Last week, drummers in San Pedro Park welcomed to San Antonio Native American runners participating in a challenging, bi-hemispheric Peace & Dignity Journey, an attempt to unify indigenous peoples far and wide and raise our collective awareness about the importance of water. They sang "Yanaguana. Yanaguana," chanting an earlier name of the river. It's a song sung by tribes across the country, one drummer said. "If there is no water, there is no life," another drummer said matter-of-factly in Spanish. But there was something especially sacred about this spot, this gathering place, said another. Yet for the majority of San Antonians drawing water from the faucet or hose, particularly those that haven't gotten onto the river, it's still a little like Cuban's assessment. The drainage ditch of the recent past lives on in residual memory.

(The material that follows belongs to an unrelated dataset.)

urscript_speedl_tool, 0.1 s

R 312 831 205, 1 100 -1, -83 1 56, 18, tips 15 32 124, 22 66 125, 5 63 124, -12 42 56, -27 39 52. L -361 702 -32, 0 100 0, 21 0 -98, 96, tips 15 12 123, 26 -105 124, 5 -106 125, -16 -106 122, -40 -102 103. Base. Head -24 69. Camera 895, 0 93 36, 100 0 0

Randy Hohlaus, past president of the Alamo City Rivermen, started paddling the river in the early 1990s. "Frankly, back then people were, 'Why are you doing it? Why would you go down there?'" Hohlaus said. "It was hard to convince people it was an interesting place to go. … I think the idea that people would actually be in the river and be using it for recreation in terms of boating, kayaking, paddling, canoeing, was also kind of foreign to San Antonio at that point." But water quality improvements have helped make the idea more palatable: starting from the very top of the line at the San Antonio Zoo, where the hippo tank used to flush fecal matter directly into the river on a daily basis. Of course, for a time, the whole zoo flushed freely into the river. "I remember walking through and seeing zookeepers washing out the various cages and it going down into the stream," said San Antonio Water System spokesperson Anne Hayden thinking back on her childhood. "I think most people are a lot smarter now, including the people at the zoo. The city no longer does as much washing of the sidewalks into the storm drains.

They have to do some of it, but they try to capture that [water]."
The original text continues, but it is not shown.